According to a Justice Department spokesman, officials last August completed reviews and notified a first wave of defendants in 23 cases, including 14 death-penalty cases, that FBI examiners “exceeded the limits of science” when they linked hair to crime-scene evidence.
However, concerned that errors were found in the “vast majority” of cases, the FBI restarted the review, grinding the process to a halt, said a government official who was briefed on the process. The Justice Department objected in January, but a standoff went unresolved until this month.
After more than two years, the review will have addressed about 10 percent of the 2,600 questioned convictions and perhaps two-thirds of questioned death-row cases.
The department is notifying defendants about errors in two more death-penalty cases and in 134 non-capital cases over the next month, and will complete evaluations of 98 other cases by early October, including 14 more death-penalty cases.
No crime lab performed more hair examinations for federal and state agencies than the 10-member FBI unit, which testified in cases nationwide involving murder, rape and other violent felonies.
Although FBI policy has stated since at least the 1970s that a hair association cannot be used as positive identification, like fingerprints, agents regularly testified to the near-certainty of matches.
In reality, there is no accepted research on how often hair from different people may appear the same. The FBI now uses visual hair comparison to rule out someone as a possible source of hair or as a screening step before more accurate DNA testing.
This month, the inspector general reported that inattention and foot-dragging by the Justice Department and the FBI led them to ignore warnings 15 years ago that scientifically unsupported and misleading testimony could have come from more than a single hair examiner among agents discredited in a 1997 inspector general’s report on misconduct at the FBI lab.
The report said that as of 1999, Justice Department officials had enough information to review all hair unit cases — not just those of former agent Michael P. Malone, who was identified as the agent making the most frequent exaggerated testimony.
By 2002, Maureen Killion, then director of enforcement operations, had alerted senior criminal division officials to “the specter that the other examiners in the unit” were as sloppy as Malone, the inspector general said.

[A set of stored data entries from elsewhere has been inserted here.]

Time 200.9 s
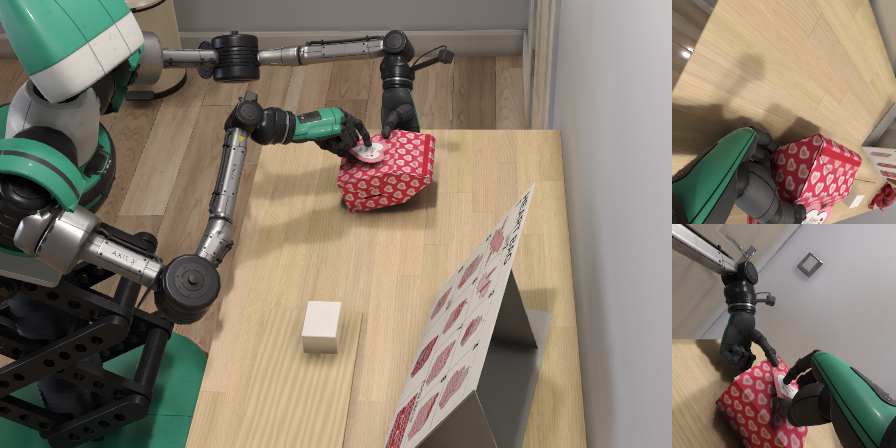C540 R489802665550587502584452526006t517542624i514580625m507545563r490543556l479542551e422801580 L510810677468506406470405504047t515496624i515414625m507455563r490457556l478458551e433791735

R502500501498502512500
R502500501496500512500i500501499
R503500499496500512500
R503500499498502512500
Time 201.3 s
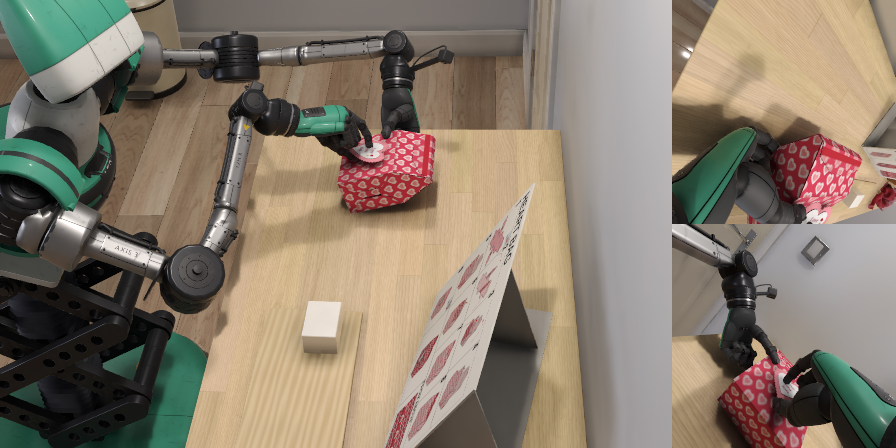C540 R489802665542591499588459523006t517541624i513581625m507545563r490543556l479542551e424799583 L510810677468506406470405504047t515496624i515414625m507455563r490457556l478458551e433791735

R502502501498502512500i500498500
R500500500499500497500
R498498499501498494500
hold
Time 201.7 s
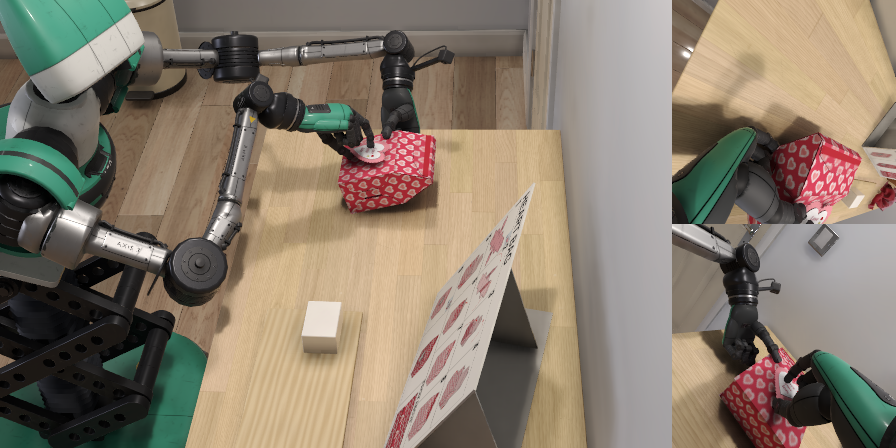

“This issue has been raised with the FBI but not resolved to date,” Killion wrote to then-Assistant Attorney General Michael Chertoff and his principal deputy, John C. Keeney, in July 2002, the report said.
Twelve years later, the Florida case shows the continued inadequacy of officials’ response.
Duckett, then a rookie police officer in Mascotte, Fla., was convicted of raping and strangling Teresa McAbee, 11, and dumping her into a lake in 1987.
After a state police examiner was unable to match pubic hair found in the victim’s underwear, prosecutors went to Malone, who testified at trial that there was a “high degree of probability” that the hair came from Duckett.
Such testimony is scientifically invalid, according to the parameters of the current FBI review, because it claims to associate a hair with a single person “to the exclusion of all others.”
The Florida court denied Duckett’s request for a new hearing on Malone’s hair match. The court noted that there was other evidence of Duckett’s guilt and that the FBI had not entirely abandoned visual hair comparison.
Duckett attorney Mary Elizabeth Wells confirmed this week that Duckett’s case was under the FBI’s review. Both Wells and Whitney Ray, a spokeswoman for Florida Attorney General Pam Bondi, said Thursday that parties had not been notified of results, but they otherwise declined to comment.
Duckett’s case was eligible for the 1996 review as a Malone case but was omitted, even though the inspector general stated that “it was important to the integrity of the justice system” that all of Malone’s death-penalty cases be immediately reviewed.
The Justice Department declined to comment on the omission.